Rep. Debbie Wasserman Schultz, the chairwoman of the Democratic National Committee, declined this past weekend to condemn a super PAC ad that suggested Mitt Romney was to blame for a woman's death, though Wasserman Schultz recently had chided Romney for not condemning Rush Limbaugh’s nasty name calling.

Wasserman Schultz, when asked on “Fox News Sunday” whether Priorities USA should have released such an ad, responded, “That's a Priorities USA -- that’s not a Democratic ad.”

“We have nothing to do with that,” she continued.

In February, Limbaugh, a conservative radio host, called Georgetown University law student Sandra Fluke a “slut” and a “prostitute” after she testified on Capitol Hill in support of a new Obama administration rule requiring employers to offer insurance plans that cover birth control.

“The bottom line is, the leading candidate on the Republican side for president couldn’t even bring himself to call Rush Limbaugh’s comments outrageous and call him out and ask him to apologize,” Wasserman Schultz said in March on NBC’s “Meet the Press.”
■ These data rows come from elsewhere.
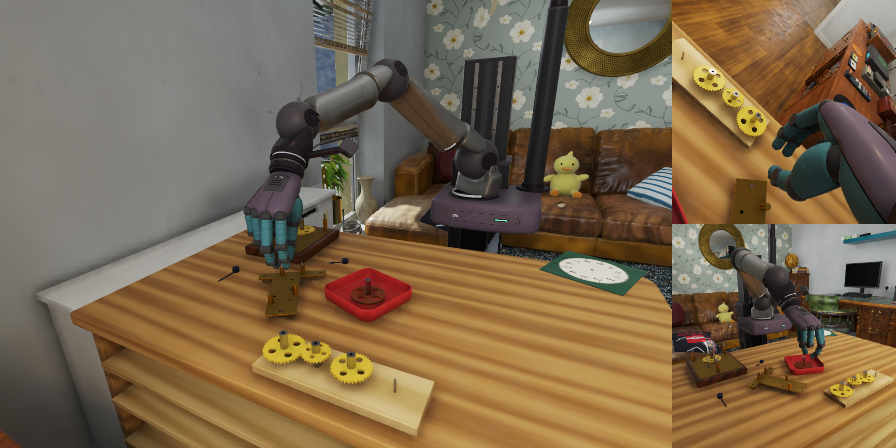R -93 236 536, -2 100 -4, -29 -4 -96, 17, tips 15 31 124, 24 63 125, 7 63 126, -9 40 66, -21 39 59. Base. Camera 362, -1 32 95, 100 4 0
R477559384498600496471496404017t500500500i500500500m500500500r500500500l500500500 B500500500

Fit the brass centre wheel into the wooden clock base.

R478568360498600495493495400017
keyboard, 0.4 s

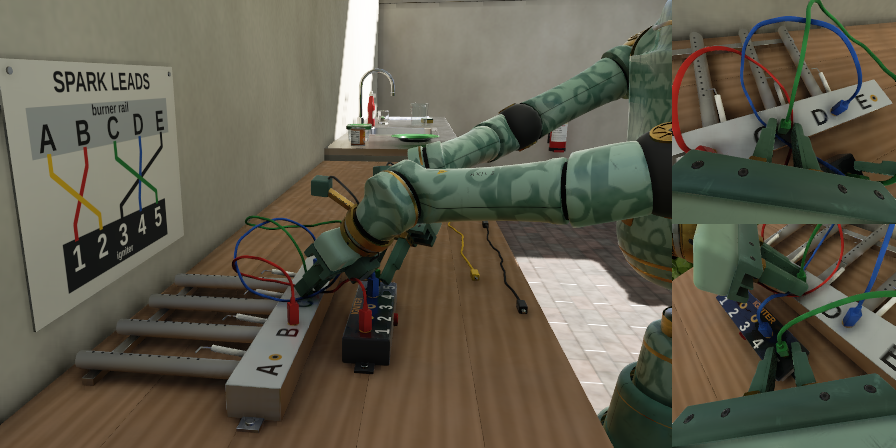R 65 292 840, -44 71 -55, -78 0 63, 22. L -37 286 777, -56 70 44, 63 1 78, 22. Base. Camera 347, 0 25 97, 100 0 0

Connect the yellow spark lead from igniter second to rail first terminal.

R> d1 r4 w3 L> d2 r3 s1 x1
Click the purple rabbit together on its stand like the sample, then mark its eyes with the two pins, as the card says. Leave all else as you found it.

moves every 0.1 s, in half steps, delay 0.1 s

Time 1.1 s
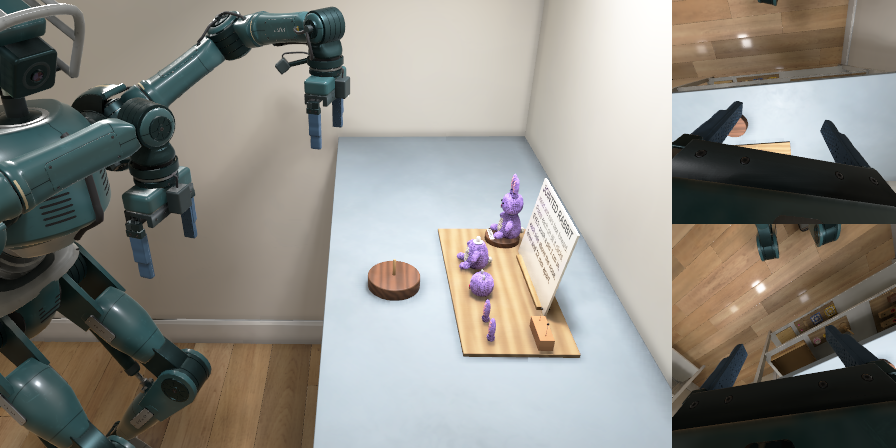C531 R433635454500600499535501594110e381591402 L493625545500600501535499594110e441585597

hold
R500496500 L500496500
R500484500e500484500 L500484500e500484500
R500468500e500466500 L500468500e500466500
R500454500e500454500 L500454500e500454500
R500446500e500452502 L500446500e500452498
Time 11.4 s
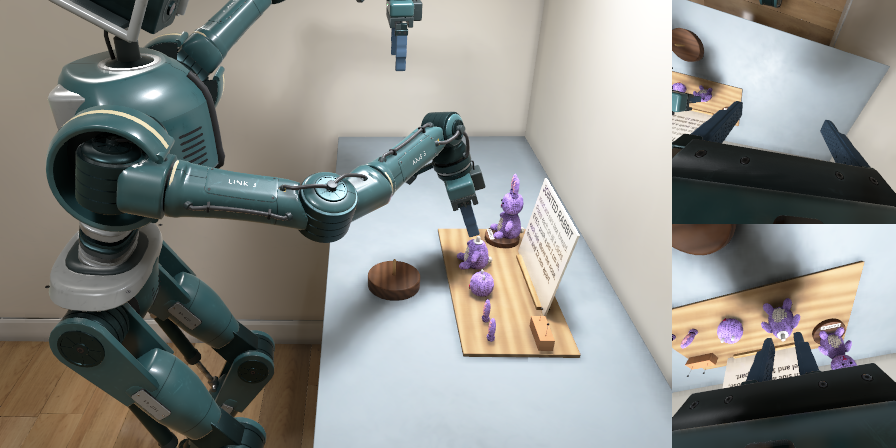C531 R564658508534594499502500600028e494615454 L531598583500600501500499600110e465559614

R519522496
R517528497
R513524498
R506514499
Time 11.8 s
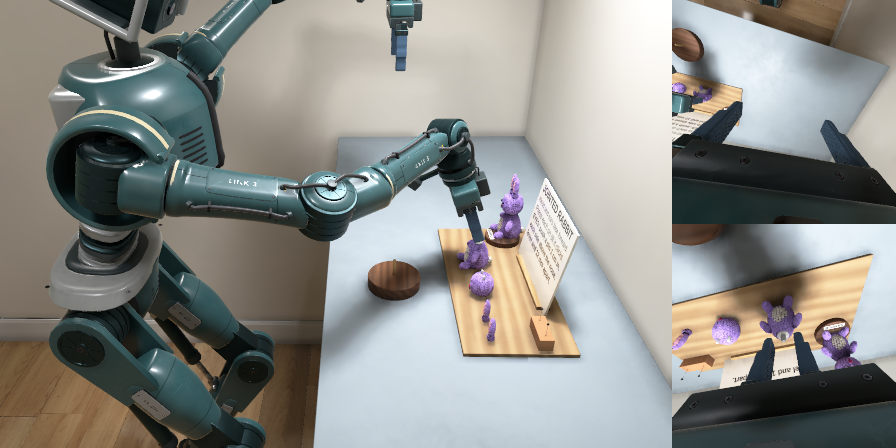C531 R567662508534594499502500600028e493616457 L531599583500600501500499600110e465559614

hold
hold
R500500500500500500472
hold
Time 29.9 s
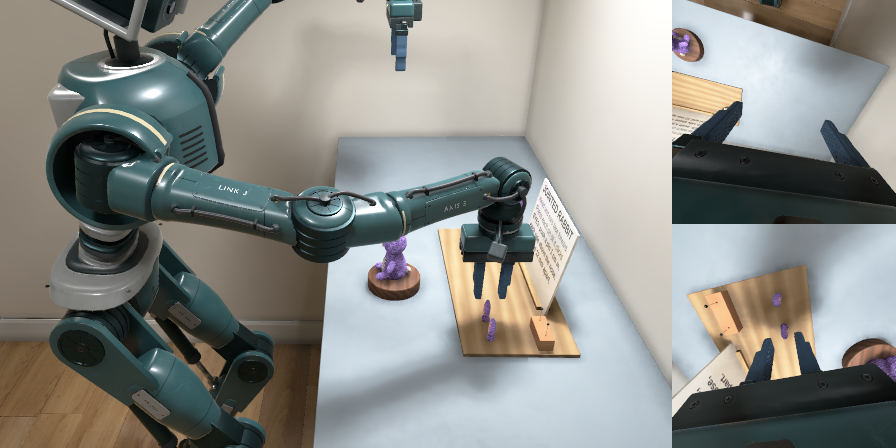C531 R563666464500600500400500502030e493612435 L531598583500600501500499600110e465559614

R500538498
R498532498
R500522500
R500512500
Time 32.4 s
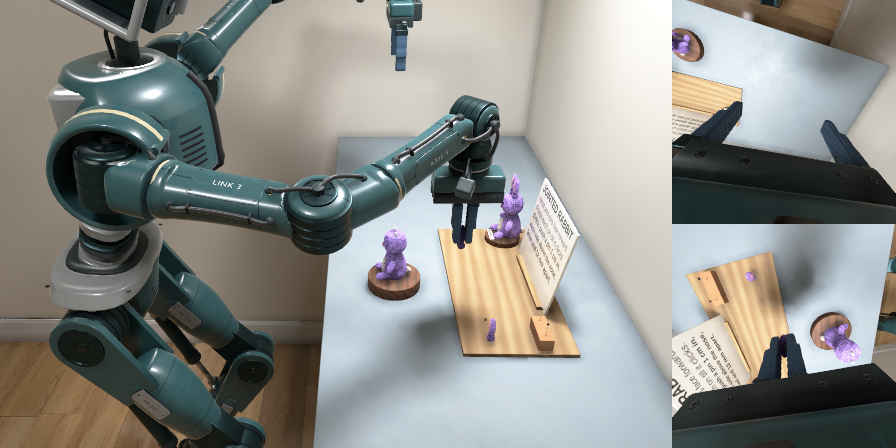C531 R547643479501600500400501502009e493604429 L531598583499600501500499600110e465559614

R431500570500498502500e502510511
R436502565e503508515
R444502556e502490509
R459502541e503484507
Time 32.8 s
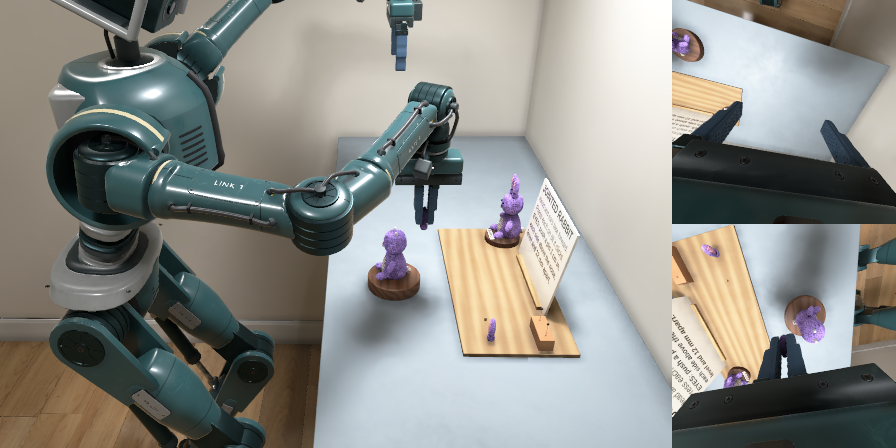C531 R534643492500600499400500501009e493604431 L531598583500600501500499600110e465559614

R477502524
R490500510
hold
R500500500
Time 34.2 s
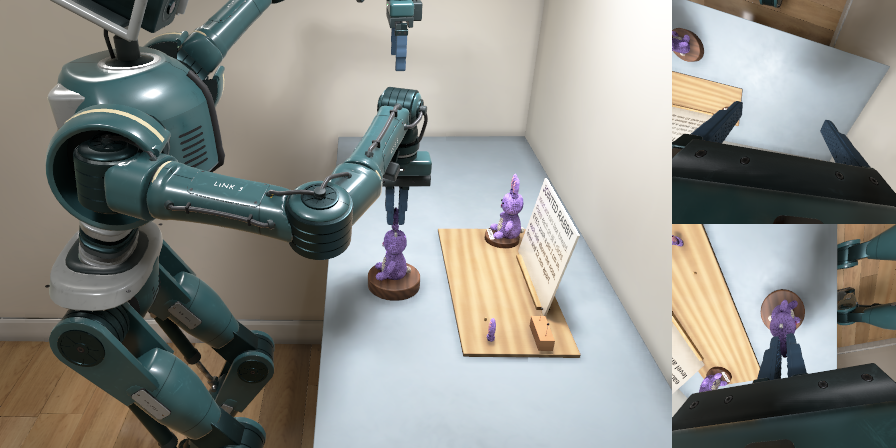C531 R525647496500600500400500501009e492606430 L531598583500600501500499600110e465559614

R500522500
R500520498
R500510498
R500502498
The Priorities USA ad, released last week, features ex-steelworker Joe Soptic recounting how his wife died of cancer after he lost his health insurance when his plant was shuttered after a takeover by Bain Capital and other companies working with the private equity firm. 
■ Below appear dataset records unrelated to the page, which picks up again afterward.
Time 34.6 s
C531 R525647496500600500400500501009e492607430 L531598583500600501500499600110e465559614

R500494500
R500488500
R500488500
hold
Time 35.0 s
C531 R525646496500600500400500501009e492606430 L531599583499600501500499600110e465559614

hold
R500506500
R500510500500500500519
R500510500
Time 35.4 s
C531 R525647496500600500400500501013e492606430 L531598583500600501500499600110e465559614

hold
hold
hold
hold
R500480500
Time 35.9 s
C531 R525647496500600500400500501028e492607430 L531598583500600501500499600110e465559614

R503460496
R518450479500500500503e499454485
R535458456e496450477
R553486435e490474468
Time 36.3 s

However, it left out key details about the timeline, including that Soptic's wife died five years after the plant closed, and years after Romney left Bain. 

Priorities USA was started last year by Bill Burton, a 2008 Obama campaign staffer and Obama White House spokesman, and Sean Sweeney, an Obama administration political aide.

 

However, Wasserman said on Fox, “I have no idea of the political affiliation of folks who are associated with that Super PAC.” And she argued the ad points out that such decisions made by Bain Capital and others have consequences that “impacted people's lives in a significant way.”